BCO-DMO has developed an end-to-end data stewardship process that includes all phases of the data life cycle: (1) working with investigators at the proposal stage to write their two-page NSF data management plan; (2) registering their funded project at BCO-DMO; (3) adding data and supporting documentation to the BCO-DMO data repository; (4) providing geospatial and text-based data access systems that support data discovery, access, display, assessment, integration, and export of data resources; (5) exploring mechanisms for exchange of data with complementary repositories; (6) publication of data sets to provide publishers of the peer-reviewed literature with citable references (Digital Object Identifiers) and to encourage proper citation and attribution of data sets in the future and (7) submission of final data sets for preservation in the appropriate long-term data archive.
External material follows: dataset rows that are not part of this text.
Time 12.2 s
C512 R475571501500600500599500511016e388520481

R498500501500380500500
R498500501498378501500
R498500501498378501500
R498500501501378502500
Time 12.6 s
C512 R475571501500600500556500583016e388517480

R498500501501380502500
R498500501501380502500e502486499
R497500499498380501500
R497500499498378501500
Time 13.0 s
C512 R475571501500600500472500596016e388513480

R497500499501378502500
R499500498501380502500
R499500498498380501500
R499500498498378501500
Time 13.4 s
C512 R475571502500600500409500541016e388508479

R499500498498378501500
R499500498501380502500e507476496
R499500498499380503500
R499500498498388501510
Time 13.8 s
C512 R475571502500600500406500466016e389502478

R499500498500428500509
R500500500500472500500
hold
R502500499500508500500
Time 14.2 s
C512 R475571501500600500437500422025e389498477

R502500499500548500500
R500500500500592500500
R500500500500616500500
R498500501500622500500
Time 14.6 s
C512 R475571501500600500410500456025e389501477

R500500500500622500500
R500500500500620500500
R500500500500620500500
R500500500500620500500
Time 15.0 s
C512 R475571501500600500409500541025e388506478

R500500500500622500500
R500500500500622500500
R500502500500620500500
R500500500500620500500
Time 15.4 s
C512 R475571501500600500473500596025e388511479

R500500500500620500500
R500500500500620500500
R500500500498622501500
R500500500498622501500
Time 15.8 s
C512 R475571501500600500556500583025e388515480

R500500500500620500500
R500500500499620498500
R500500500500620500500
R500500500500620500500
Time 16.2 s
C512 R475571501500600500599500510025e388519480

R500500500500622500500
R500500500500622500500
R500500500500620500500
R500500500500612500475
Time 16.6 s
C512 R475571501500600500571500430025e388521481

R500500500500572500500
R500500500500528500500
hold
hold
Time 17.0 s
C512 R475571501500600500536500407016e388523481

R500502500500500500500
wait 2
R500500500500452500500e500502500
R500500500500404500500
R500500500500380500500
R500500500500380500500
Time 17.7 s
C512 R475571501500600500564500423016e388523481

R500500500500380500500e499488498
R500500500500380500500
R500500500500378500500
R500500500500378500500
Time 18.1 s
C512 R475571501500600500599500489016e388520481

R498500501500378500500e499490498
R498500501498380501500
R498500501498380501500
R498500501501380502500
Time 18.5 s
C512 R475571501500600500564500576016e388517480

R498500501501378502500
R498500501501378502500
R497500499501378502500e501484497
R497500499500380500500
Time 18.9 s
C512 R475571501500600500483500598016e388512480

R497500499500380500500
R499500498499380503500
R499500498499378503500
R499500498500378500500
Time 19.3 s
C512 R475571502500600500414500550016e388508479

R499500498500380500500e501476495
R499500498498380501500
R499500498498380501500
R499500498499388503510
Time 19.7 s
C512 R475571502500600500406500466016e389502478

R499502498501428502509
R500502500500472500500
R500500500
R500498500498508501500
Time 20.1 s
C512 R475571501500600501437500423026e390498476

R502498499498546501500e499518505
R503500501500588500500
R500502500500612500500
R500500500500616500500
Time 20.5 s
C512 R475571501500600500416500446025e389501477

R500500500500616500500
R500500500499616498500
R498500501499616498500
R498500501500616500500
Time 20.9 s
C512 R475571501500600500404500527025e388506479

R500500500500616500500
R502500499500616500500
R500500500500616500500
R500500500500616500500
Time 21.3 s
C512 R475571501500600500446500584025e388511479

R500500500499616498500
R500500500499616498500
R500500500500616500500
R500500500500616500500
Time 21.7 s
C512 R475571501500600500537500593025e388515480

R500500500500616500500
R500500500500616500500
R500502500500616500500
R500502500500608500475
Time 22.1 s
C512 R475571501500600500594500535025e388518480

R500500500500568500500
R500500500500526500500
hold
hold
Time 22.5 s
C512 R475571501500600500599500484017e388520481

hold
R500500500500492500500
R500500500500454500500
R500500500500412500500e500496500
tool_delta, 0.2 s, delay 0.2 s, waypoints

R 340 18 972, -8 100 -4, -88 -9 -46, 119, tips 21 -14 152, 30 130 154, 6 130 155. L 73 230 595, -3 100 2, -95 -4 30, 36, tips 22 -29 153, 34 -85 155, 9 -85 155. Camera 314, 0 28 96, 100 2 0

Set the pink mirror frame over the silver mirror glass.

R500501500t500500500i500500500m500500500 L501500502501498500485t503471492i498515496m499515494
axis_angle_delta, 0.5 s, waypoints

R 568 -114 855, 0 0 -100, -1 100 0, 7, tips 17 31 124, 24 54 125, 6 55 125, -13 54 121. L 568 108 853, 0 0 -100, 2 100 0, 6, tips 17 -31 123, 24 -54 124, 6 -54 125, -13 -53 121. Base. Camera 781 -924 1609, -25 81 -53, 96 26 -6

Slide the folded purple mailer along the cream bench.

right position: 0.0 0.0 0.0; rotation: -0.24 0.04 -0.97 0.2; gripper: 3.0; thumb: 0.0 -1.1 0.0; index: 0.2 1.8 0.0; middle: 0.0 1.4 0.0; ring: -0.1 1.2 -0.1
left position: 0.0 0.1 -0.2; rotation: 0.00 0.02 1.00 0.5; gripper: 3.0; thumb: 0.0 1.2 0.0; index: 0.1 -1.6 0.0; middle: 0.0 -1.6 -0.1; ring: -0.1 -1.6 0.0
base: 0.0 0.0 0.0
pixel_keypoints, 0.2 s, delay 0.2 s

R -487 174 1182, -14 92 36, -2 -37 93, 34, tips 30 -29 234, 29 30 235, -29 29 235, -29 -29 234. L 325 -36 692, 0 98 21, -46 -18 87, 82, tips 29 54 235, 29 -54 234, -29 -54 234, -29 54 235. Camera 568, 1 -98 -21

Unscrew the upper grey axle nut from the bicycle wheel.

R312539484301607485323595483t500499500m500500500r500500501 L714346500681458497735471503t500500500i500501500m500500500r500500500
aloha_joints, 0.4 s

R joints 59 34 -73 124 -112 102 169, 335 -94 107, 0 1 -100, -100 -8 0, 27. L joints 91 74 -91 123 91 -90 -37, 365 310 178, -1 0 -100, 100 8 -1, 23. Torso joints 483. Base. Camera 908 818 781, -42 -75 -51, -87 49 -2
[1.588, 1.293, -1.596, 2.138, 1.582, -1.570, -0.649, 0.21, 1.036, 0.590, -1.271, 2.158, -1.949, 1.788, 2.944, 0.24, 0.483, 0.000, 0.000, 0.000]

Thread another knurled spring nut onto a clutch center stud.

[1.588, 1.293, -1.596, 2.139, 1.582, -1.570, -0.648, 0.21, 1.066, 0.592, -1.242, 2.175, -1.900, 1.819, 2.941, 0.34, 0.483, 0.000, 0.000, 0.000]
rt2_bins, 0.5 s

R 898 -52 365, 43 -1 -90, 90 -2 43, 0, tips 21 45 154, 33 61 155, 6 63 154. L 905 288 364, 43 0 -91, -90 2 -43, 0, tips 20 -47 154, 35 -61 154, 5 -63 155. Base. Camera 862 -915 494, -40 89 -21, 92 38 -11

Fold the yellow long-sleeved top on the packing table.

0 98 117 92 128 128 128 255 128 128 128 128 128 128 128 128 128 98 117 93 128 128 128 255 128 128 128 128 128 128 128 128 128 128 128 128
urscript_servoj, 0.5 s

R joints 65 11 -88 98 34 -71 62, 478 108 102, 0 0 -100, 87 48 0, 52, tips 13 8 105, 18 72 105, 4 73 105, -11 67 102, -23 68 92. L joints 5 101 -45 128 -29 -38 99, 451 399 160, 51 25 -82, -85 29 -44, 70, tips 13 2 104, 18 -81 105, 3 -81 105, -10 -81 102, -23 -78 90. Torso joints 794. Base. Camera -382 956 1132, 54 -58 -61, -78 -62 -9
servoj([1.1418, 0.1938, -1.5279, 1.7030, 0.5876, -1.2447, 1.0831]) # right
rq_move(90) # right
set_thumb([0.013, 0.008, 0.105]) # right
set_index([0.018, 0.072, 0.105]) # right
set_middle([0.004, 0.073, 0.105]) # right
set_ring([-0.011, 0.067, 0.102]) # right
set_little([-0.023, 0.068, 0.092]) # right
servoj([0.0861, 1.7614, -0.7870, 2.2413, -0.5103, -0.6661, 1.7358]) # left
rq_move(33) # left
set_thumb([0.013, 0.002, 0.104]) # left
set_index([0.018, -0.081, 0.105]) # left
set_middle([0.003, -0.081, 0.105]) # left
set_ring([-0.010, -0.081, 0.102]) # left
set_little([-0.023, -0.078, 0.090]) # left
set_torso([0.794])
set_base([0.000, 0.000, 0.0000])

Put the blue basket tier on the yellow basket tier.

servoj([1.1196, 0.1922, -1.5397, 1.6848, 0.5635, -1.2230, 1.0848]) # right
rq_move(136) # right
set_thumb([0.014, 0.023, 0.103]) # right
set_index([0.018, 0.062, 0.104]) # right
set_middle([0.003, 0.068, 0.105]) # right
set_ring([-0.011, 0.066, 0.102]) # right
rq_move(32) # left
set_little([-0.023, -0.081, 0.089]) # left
Recent efforts by BCO-DMO staff members have focused on identifying globally unique, persistent identifiers to unambiguously identify resources of interest that are curated by and available from BCO-DMO. The process involves several essential components: (1) identifying a trusted authoritative source of complementary content and the appropriate contact; (2) determining the globally unique, persistent identifier for resources of interest and (3) negotiating the requisite syntactic and semantic exchange systems. Recent enhancements will be highlighted including: (1) use of controlled vocabularies and ontologies; (2) Linked Open Data; and (3) use of Digital Object Identifiers (DOIs). In addition, we are investigating ways to use persistent resource identifiers to improve the accuracy of the BCO-DMO data collection and to facilitate exchange of information with complementary ocean data repositories.
This session will begin with a brief introductory presentation to clarify the eight phases of the research data life cycle followed by a moderated group discussion. The purpose of the discussion is to identify commonalities and differences in the way different communities meet the challenges of data stewardship throughout the full data life cycle and also determine any gaps that currently exist.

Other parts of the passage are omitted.